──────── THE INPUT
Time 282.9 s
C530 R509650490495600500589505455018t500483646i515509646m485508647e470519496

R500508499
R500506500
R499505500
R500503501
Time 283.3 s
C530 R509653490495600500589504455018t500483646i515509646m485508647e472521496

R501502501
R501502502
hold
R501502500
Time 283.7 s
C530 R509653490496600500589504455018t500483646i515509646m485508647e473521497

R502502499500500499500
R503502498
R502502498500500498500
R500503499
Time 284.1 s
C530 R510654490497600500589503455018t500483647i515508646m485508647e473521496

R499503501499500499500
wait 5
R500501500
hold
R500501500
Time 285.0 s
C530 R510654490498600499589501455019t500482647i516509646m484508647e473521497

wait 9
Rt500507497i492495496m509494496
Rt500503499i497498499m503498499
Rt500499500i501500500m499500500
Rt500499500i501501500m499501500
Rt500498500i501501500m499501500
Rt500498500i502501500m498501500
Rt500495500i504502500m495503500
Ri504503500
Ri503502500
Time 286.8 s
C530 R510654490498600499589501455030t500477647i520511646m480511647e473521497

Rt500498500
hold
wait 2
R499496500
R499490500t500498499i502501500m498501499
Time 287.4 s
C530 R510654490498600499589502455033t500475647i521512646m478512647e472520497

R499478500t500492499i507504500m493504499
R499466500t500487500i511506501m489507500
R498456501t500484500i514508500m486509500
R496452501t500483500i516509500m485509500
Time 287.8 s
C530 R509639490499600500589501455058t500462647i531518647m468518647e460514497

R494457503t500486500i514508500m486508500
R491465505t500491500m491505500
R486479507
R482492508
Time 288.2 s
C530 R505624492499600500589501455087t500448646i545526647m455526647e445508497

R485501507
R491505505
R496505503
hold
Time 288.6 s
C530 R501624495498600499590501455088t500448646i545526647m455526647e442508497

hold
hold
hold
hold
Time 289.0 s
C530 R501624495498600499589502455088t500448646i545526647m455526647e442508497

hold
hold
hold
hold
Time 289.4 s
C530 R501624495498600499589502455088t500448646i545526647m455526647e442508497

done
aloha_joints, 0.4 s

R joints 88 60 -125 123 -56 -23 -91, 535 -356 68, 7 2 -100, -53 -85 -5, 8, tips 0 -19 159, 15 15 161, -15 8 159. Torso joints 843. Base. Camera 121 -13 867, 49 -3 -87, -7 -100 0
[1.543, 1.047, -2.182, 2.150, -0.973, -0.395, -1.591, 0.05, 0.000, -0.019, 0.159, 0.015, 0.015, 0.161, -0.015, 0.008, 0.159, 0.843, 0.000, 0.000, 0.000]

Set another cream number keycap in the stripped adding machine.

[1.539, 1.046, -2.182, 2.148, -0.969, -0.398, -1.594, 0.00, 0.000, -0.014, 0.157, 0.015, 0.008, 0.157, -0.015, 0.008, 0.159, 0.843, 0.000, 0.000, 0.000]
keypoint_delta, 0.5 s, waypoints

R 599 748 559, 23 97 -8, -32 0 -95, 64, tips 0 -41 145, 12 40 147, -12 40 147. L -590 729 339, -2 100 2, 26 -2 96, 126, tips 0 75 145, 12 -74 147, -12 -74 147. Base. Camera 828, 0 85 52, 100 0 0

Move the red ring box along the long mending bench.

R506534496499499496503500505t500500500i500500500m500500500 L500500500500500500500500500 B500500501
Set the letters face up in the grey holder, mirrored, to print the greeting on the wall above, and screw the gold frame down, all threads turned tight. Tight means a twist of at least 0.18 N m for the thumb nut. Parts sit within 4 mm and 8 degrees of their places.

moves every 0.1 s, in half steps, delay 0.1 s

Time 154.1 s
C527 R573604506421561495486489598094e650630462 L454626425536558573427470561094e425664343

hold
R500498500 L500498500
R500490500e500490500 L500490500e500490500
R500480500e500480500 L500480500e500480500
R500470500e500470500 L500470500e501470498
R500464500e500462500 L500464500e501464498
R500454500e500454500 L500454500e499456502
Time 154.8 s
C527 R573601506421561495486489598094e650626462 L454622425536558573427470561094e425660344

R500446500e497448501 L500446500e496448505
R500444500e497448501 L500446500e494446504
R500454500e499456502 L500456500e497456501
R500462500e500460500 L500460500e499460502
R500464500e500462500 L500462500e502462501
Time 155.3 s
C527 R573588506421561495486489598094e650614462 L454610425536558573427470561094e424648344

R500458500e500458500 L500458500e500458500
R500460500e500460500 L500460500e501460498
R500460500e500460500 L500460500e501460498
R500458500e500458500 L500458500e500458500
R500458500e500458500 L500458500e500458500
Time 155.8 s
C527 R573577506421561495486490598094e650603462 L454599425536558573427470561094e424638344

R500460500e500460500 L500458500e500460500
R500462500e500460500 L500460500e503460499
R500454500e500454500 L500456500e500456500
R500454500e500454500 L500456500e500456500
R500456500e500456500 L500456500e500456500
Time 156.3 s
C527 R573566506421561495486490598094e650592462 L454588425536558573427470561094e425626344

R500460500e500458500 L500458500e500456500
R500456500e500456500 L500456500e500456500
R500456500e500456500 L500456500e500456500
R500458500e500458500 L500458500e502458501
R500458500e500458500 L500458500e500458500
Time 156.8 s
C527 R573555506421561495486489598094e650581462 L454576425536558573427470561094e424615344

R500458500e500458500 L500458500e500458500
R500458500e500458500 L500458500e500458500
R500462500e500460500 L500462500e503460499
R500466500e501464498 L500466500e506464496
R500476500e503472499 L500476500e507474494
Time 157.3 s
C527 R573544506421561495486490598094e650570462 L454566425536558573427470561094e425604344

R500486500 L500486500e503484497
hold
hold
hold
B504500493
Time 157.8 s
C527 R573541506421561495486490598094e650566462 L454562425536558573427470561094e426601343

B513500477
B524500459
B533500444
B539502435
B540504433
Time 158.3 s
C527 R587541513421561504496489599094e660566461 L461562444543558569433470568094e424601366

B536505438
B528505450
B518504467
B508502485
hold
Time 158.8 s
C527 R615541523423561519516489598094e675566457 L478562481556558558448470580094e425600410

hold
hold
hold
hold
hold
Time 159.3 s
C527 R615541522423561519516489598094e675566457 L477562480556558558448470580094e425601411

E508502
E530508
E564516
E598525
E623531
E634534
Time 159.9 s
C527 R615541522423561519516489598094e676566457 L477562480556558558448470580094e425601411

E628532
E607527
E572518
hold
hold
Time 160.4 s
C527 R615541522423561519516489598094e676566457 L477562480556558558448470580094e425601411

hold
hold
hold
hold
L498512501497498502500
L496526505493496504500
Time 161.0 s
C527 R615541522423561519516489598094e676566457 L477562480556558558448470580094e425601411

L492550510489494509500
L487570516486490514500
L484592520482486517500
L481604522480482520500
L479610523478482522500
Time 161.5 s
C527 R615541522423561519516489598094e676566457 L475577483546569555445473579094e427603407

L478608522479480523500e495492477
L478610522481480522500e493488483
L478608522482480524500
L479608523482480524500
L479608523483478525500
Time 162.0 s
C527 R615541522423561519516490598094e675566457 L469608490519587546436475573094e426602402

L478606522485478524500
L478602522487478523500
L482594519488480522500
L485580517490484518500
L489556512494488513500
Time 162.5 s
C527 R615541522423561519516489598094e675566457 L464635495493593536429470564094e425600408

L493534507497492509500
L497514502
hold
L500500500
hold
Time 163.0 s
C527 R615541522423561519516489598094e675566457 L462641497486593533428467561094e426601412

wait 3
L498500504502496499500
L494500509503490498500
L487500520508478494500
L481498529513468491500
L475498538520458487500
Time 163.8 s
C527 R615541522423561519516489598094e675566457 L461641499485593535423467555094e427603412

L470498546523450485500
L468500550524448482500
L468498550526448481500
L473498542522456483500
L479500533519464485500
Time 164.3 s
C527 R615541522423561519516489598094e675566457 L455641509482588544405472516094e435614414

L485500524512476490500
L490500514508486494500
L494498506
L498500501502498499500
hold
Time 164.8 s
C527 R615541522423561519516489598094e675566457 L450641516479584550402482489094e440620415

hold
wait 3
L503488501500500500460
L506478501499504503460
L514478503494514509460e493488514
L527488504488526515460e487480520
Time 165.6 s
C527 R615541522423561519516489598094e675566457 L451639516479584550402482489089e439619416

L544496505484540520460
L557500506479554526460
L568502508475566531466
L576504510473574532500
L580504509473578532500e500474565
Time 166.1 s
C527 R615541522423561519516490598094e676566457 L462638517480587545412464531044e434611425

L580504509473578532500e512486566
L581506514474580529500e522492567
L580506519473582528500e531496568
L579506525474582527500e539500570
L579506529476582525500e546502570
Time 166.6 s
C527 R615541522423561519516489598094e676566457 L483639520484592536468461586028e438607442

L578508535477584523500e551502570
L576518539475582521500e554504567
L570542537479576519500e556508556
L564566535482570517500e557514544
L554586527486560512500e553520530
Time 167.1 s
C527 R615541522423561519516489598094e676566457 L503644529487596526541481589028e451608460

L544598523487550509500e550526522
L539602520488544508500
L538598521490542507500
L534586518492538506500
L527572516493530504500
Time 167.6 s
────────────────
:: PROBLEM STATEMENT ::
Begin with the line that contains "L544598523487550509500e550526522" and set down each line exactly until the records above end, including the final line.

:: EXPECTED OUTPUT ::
L544598523487550509500e550526522
L539602520488544508500
L538598521490542507500
L534586518492538506500
L527572516493530504500
Time 167.6 s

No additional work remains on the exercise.